Violet begriff nicht. Was wollte er? Wieso glaubte er, dass sie in
Schwierigkeiten steckte?
»Ich
weiß nicht, was du meinst. Und was du hier zu suchen hast. Die letzte
Vorstellung ist längst vorbei.« Sie schürzte ihre Röcke und ging entschlossen
zu den Wohnwagen hinüber. Sie musste es bis zu ihrem schaffen. Dann könnte sie
ihm die Tür vor der Nase zuschlagen und hätte ihre Ruhe.
Er
sagte nichts, wich aber nicht von ihrer Seite. Violet wurde noch nervöser. Vor
den Stufen ihres kleinen Waggons blieb Violet stehen.
»Gute
Nacht, Patrick«, sagte sie so bestimmt wie möglich und hob den Holzriegel. Er
rückte nicht von der Stelle. »Verdammt!« Sie drehte sich zu ihm um, aber was
immer sie auch sagen wollte, blieb ihr in der Kehle stecken, denn zum dritten
Mal an diesem Abend hob er sie einfach hoch und kletterte mit ihr in den
Wohnwagen.
Sobald
er sie losgelassen hatte, um die Tür zu schließen, wich Violet stolpernd
zurück. Die Tatsache, dass sie nicht aufrecht stehen konnte, machte sie noch
verwundbarer. Sie strich unwillkürlich über ihren Rock. Ihr Messer! Sie hatte
ihr Messer in der Erde stecken lassen!
»Suchst
du das hier, Schatz?« Metall, Erde und Leder. Sie selbst hatte den Griff des
Messers mit Lederstreifen umwickelt, damit es ihr nicht aus der Hand rutschte.
»Das
ist zusammen mit deinem Kleid zu Boden gefallen, in der Nacht, als wir uns zum
ersten Mal geliebt haben. Du trägst es immer bei dir, stimmt's?« Patrick klang
zornig, und für einen Moment fürchtete Violet, dass er ihr auf die Schliche
gekommen war.
Aber
wie? Unmöglich! Er konnte nichts wissen. Aber er war ein Bluttrinker. Er konnte
versuchen, ihre Gedanken zu lesen. Sie wusste zwar, was in so einem Fall zu tun
war, aber ob sie es schaffen würde, lange genug an nichts zu denken...
»Ich
will allein sein.

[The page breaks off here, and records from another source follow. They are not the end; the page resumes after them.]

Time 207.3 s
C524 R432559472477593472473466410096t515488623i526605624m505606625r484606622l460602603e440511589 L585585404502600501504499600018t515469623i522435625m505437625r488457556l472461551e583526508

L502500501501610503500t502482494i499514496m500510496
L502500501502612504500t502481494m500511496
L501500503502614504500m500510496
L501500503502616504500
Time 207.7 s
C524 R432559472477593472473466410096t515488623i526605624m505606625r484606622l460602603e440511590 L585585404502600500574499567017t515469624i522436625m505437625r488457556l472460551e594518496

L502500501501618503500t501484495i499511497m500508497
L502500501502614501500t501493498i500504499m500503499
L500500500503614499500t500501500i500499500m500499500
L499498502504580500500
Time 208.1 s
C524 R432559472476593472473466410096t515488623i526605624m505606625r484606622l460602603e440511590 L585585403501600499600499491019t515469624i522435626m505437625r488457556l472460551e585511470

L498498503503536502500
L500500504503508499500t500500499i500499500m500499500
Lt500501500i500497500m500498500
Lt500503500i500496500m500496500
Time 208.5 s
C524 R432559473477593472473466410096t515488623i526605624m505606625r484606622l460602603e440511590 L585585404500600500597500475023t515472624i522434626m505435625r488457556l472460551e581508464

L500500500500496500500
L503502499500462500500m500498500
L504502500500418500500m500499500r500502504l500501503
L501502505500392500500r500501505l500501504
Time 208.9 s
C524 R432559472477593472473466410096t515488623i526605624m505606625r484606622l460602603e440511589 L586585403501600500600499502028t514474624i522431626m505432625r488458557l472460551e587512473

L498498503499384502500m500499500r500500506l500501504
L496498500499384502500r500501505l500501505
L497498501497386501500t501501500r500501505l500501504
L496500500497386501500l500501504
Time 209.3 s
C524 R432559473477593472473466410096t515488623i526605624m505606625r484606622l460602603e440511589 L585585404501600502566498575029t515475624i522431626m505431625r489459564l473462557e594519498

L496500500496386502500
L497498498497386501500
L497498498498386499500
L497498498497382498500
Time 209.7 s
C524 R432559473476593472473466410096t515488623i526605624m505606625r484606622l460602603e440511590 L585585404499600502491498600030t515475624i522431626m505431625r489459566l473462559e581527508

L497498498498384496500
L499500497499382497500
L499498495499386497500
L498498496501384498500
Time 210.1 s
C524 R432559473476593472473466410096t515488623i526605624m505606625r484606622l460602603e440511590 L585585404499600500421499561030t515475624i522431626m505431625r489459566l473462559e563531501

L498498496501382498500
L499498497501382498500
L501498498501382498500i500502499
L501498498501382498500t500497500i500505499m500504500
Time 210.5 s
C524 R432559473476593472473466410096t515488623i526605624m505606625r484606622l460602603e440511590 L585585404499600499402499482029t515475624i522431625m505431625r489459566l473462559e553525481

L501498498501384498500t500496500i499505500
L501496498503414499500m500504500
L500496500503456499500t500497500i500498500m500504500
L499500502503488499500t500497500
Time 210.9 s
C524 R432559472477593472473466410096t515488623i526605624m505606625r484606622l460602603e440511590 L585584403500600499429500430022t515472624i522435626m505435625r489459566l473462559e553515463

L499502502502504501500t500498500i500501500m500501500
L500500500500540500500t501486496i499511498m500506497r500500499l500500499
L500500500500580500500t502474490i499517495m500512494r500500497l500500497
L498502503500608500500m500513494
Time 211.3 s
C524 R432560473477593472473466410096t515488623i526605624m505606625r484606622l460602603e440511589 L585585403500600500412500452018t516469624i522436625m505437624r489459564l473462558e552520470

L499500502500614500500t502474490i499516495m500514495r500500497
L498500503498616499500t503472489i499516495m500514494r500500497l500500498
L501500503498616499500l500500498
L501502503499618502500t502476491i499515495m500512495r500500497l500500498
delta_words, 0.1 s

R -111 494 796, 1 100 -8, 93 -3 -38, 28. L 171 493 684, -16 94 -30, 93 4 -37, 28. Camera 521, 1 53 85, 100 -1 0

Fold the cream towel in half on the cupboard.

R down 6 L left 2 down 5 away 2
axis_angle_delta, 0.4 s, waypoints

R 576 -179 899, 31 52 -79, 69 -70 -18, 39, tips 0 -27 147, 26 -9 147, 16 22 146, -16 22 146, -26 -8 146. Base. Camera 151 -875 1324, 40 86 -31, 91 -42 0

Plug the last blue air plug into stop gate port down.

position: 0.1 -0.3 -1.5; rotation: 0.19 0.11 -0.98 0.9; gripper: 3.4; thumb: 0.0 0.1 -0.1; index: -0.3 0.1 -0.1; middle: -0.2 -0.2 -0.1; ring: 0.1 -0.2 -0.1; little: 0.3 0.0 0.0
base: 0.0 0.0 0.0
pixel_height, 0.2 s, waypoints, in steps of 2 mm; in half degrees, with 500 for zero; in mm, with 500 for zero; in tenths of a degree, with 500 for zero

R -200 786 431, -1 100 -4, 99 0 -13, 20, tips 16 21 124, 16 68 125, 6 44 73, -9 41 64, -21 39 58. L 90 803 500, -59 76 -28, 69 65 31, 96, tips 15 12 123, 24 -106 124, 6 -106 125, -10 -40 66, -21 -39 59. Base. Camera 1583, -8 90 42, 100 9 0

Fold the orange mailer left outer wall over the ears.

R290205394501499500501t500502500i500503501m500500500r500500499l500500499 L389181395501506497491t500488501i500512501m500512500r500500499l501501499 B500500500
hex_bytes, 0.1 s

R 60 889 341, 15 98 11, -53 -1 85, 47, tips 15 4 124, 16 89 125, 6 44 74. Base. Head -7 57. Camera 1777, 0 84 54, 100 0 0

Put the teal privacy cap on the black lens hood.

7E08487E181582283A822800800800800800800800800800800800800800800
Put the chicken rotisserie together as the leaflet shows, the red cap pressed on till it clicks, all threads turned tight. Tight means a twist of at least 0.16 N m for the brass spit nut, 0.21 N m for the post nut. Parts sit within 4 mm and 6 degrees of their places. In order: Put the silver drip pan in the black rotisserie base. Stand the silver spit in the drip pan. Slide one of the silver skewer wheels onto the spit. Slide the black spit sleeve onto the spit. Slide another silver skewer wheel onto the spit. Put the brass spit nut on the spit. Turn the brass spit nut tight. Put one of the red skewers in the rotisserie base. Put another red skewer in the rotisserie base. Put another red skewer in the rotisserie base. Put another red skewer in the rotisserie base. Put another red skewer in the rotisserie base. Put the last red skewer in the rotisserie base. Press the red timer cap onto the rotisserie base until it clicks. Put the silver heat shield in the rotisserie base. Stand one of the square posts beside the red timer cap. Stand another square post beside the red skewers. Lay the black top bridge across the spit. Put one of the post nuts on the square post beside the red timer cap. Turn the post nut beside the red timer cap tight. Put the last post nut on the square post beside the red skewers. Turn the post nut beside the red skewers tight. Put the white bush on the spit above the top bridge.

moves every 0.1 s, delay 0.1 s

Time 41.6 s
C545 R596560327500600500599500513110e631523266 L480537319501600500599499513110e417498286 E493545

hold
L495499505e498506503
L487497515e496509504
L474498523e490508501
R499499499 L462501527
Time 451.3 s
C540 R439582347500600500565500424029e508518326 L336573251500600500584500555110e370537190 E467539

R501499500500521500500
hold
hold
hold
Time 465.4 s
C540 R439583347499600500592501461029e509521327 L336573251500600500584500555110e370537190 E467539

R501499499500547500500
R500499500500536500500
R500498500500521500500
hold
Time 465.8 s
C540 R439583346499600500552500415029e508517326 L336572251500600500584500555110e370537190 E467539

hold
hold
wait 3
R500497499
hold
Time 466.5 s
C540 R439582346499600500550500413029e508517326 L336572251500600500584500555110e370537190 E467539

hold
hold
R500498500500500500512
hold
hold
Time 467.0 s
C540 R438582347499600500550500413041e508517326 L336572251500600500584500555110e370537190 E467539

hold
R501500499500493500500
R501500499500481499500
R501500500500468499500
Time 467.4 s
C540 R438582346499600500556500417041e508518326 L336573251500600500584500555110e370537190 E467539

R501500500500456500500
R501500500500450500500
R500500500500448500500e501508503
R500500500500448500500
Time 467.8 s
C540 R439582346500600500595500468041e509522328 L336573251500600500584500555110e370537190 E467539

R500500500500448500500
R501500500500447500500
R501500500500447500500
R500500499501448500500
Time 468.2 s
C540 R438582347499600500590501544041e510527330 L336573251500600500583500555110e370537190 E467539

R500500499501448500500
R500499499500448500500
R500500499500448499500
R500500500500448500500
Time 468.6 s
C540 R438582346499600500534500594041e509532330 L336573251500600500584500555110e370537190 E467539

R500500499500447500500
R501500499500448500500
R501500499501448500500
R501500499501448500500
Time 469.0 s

Bitte geh.«
»Nein.«
»Warum
nicht, verdammt noch mal?«
»Erst
sagst du mir, was du für Schwierigkeiten hast. Ist jemand hinter dir her?«
Wie?
Er glaubte, dass jemand hinter ihr her sei? War das der Grund für seinen Zorn?
»Niemand
ist hinter mir her«, sagte Violet so ruhig wie möglich.
»Und
wofür ist dann das Messer?«, fragte er zweifelnd. Violet, die gekniet hatte,
richtete sich in eine sitzende Position auf.
»Zum
Schutz.« Das war keine Lüge. Sie hatte es oft genug gebraucht, um sich
irgendwelche Schurken vom Leib zu halten.
»Du
brauchst kein Messer mehr«, sagte er, zog sie in seine Arme und begann sie zu
küssen.
Violet
kam überhaupt nicht auf den Gedanken, ihn abzuwehren. Es war zu herrlich, in
seinen Armen zu liegen... Aber sie durfte jetzt nicht ihre Ziele vergessen!
»Patrick.«
Sie versuchte sich von ihm loszumachen.